Thrindex is a memory layer for AI agents. Your agent writes what it learns and retrieves what it needs - automatically, at every turn.

  • Persistent memory across sessions, users and agents
  • Semantic search powered by multi-signal fusion ranking
  • p99 retrieval under 100ms - so your agents never wait on memory
  • LLM extraction - send raw conversation turns, get clean facts stored automatically

Install

# Python
pip install thrindex

# TypeScript / JavaScript
npm install thrindex

Quickstart

Three lines to add memory to any agent.

Python

from thrindex import Thrindex

client = Thrindex(api_key="th_live_...")

# Store a memory
memory_id = client.add(
    "User prefers concise responses and dislikes jargon",
    agent_id="my-agent",
    user_id="user-42",
)

# Retrieve relevant memories
memories = client.search(
    "how should I respond to this user?",
    agent_id="my-agent",
    user_id="user-42",
)

for m in memories:
    print(m.content, m.score)

TypeScript

import { ThrindexClient } from 'thrindex';

const client = new ThrindexClient({ apiKey: 'th_live_...' });

// Store a memory
const id = await client.add({
  content: 'User prefers concise responses and dislikes jargon',
  agentId: 'my-agent',
  userId: 'user-42',
});

// Retrieve relevant memories
const memories = await client.search({
  query: 'how should I respond to this user?',
  agentId: 'my-agent',
  userId: 'user-42',
});

Async Python

from thrindex import AsyncThrindex

async with AsyncThrindex(api_key="th_live_...") as client:
    memory_id = await client.add(
        "User is based in Berlin and works in fintech",
        agent_id="my-agent",
        user_id="user-42",
    )

Integrations

Drop Thrindex into your existing LLM calls with one wrapper. Memories are injected into every request and captured from every response - automatically.

OpenAI

from openai import OpenAI
from thrindex import Thrindex
from thrindex.integrations.openai import ThrindexOpenAI

openai_client = OpenAI(api_key="sk-...")
thrindex_client = Thrindex(api_key="th_live_...")

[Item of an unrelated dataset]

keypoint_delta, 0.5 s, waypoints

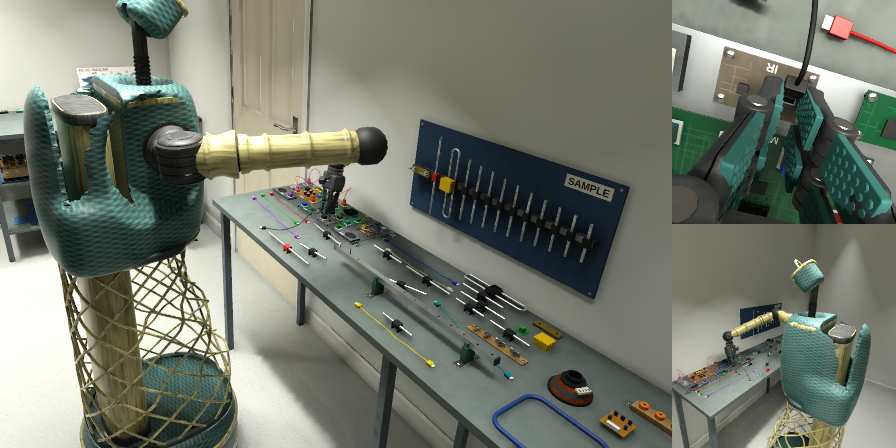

# Wrap your OpenAI client - nothing else changes
client = ThrindexOpenAI(
    thrindex_client=thrindex_client,
    openai_client=openai_client,
    agent_id="my-agent",
    user_id="user-42",
)

# Relevant memories are injected automatically.
# The conversation turn is captured and stored after the call.
response = client.chat.completions.create(
    model="gpt-4o",
    messages=[{"role": "user", "content": "What do you know about me?"}],
)
import OpenAI from 'openai';
import { ThrindexClient } from 'thrindex';
import { ThrindexOpenAI } from 'thrindex/integrations/openai';

const openai = new OpenAI({ apiKey: 'sk-...' });
const thrindex = new ThrindexClient({ apiKey: 'th_live_...' });

const client = new ThrindexOpenAI({ openai, thrindex, agentId: 'my-agent', userId: 'user-42' });

const response = await client.chat.completions.create({
  model: 'gpt-4o',
  messages: [{ role: 'user', content: 'What do you know about me?' }],
});

Anthropic

from anthropic import Anthropic
from thrindex import Thrindex
from thrindex.integrations.anthropic import ThrindexAnthropic

client = ThrindexAnthropic(
    thrindex_client=Thrindex(api_key="th_live_..."),
    anthropic_client=Anthropic(api_key="sk-ant-..."),
    agent_id="my-agent",
    user_id="user-42",
)

response = client.messages.create(
    model="claude-opus-4-5",
    max_tokens=1024,
    messages=[{"role": "user", "content": "What are my preferences?"}],
)
import Anthropic from '@anthropic-ai/sdk';
import { ThrindexClient } from 'thrindex';
import { ThrindexAnthropic } from 'thrindex/integrations/anthropic';

const client = new ThrindexAnthropic({
  anthropic: new Anthropic({ apiKey: 'sk-ant-...' }),
  thrindex: new ThrindexClient({ apiKey: 'th_live_...' }),
  agentId: 'my-agent',
  userId: 'user-42',
});

LangChain

from thrindex.integrations.langchain import ThrindexMemory

memory = ThrindexMemory(
    api_key="th_live_...",
    agent_id="my-agent",
    user_id="user-42",
)
import { ThrindexMemory } from 'thrindex/integrations/langchain';

const memory = new ThrindexMemory({
  apiKey: 'th_live_...',
  agentId: 'my-agent',
  userId: 'user-42',
});

LLM Extraction

By default, Thrindex runs gpt-5.4-nano on every write to extract clean, discrete facts from raw text before storing. Send a full conversation turn - get structured memories out.

# Send raw text - thrindex extracts and stores the facts
client.add(
    "I was chatting with the user about their stack. They said they use FastAPI "
    "for the backend and Next.js on the frontend. They mentioned they hate ORMs.",
    agent_id="my-agent",
    user_id="user-42",
)
# Stored as: "User uses FastAPI for backend"
#            "User uses Next.js for frontend"
#            "User dislikes ORMs"

When you already have a clean fact, bypass extraction entirely:

client.add(
    "User speaks Greek and English",
    agent_id="my-agent",
    user_id="user-42",
    extract=False,  # stored verbatim, no LLM call
)

Memory Scoping

Every memory is scoped to an agent_id and a user_id. You control the scope at search and list time by omitting either field.

agent_id user_id Scope
"my-agent" "user-42" Memories for this specific user with this agent
"my-agent" omitted All users' memories for this agent
omitted "user-42" This user's memories across all your agents
omitted omitted Everything in your organisation
# One user, one agent (most common)
client.search("query", agent_id="my-agent", user_id="user-42")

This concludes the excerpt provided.